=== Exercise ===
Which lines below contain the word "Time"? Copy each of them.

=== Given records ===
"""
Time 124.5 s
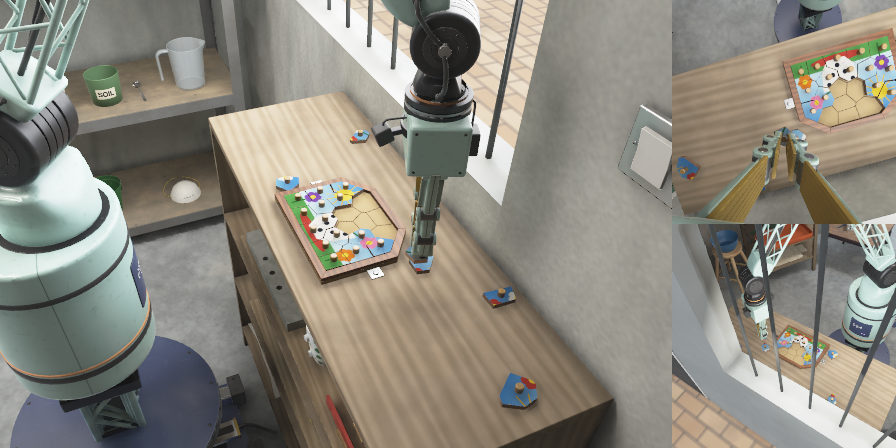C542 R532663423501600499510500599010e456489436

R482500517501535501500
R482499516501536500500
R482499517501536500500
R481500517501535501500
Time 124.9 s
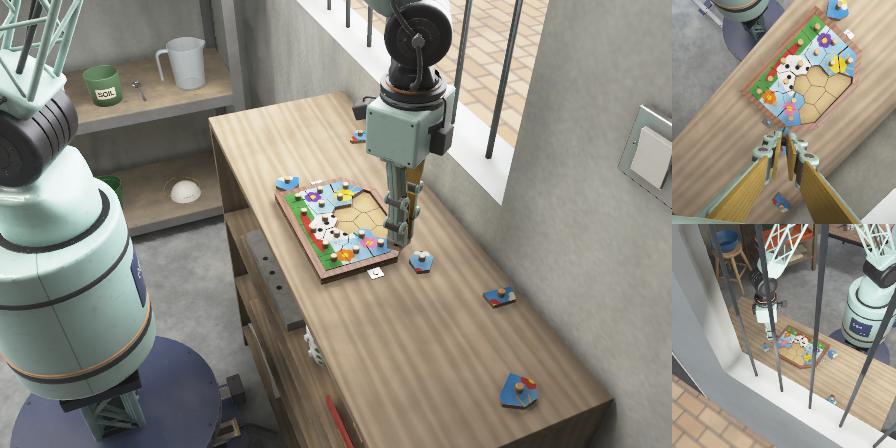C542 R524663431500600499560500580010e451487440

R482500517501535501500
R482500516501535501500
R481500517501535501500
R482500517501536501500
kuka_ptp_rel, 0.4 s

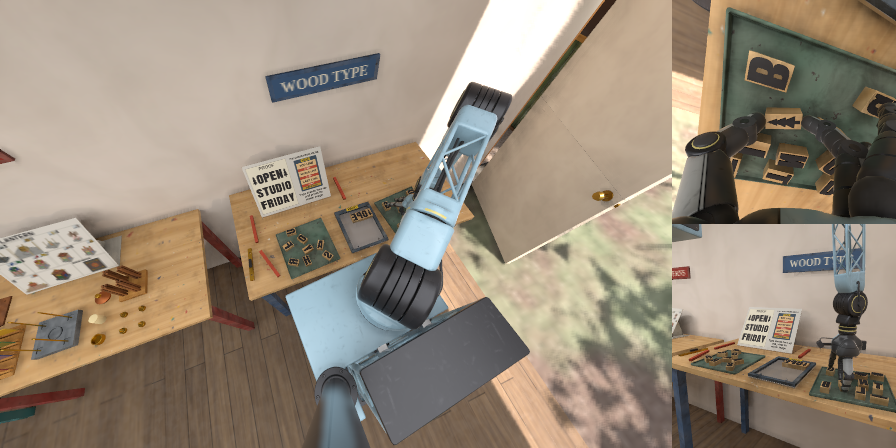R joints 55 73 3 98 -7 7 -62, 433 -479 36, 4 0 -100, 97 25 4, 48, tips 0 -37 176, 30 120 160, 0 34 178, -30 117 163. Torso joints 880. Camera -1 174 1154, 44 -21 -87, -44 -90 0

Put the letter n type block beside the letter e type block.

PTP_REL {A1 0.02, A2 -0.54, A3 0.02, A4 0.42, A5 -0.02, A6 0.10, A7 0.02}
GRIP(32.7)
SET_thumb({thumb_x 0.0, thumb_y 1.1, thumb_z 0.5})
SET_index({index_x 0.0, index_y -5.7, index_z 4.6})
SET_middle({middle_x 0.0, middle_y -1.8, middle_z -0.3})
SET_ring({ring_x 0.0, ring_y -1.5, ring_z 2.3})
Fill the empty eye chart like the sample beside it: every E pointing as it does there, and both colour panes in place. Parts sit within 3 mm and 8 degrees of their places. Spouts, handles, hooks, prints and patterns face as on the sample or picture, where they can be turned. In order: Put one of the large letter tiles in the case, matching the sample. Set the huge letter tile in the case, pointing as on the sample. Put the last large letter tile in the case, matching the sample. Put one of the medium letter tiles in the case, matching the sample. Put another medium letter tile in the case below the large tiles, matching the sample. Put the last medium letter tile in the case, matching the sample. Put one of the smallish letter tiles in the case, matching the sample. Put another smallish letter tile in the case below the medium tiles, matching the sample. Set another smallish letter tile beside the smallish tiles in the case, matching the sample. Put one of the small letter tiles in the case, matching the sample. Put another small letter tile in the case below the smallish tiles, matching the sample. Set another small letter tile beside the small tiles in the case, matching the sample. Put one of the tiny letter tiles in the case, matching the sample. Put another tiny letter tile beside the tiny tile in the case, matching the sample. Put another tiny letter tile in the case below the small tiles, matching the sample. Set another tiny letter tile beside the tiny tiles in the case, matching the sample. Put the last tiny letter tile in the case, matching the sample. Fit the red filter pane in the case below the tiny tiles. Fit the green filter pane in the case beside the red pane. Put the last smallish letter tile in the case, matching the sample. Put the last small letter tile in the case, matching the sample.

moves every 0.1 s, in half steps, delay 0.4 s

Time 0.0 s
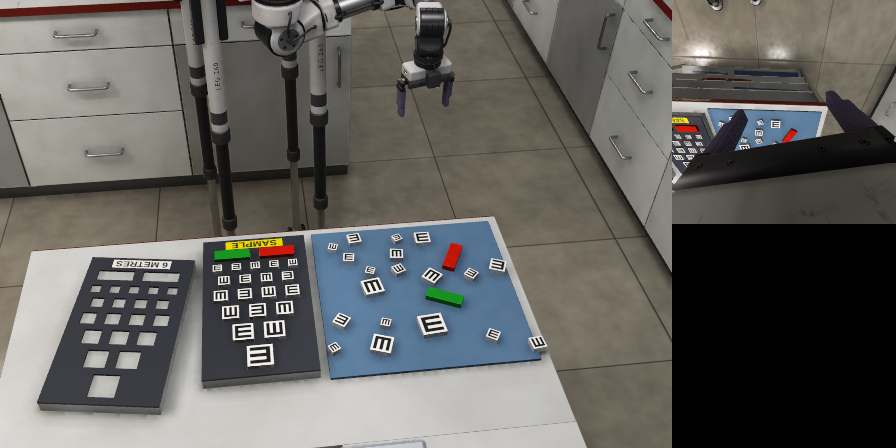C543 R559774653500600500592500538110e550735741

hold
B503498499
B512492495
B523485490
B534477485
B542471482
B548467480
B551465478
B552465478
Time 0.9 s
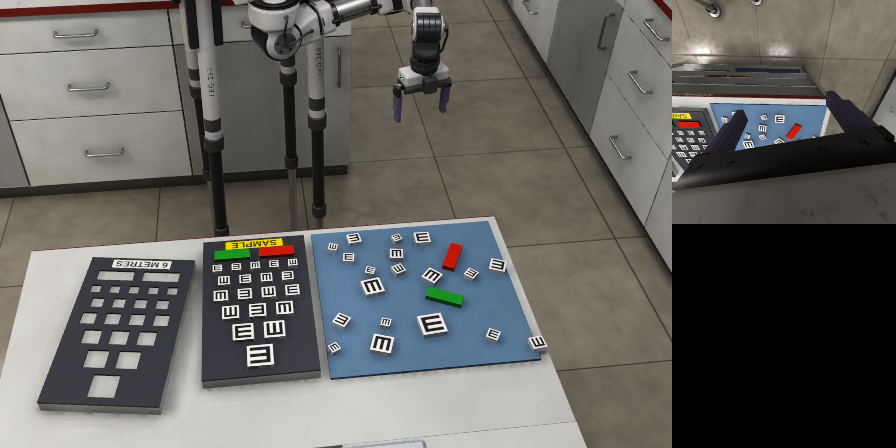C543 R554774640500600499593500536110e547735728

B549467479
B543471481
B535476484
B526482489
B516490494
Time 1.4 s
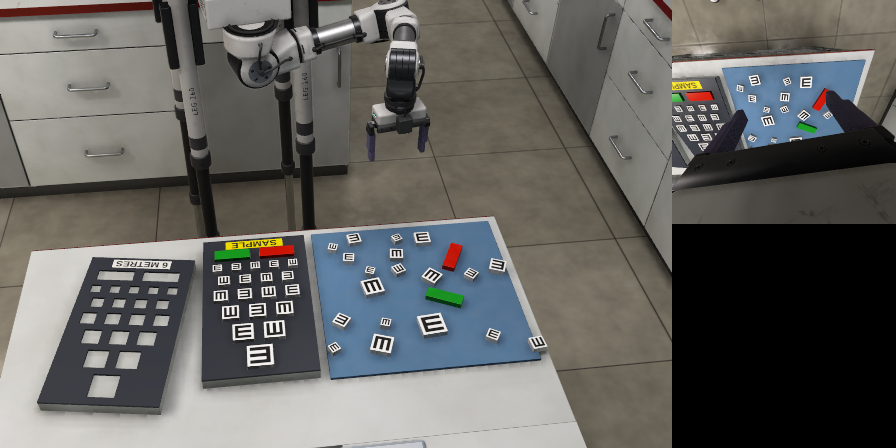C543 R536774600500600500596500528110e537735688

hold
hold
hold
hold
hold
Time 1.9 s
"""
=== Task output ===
Time 124.5 s
Time 124.9 s
Time 0.0 s
Time 0.9 s
Time 1.4 s
Time 1.9 s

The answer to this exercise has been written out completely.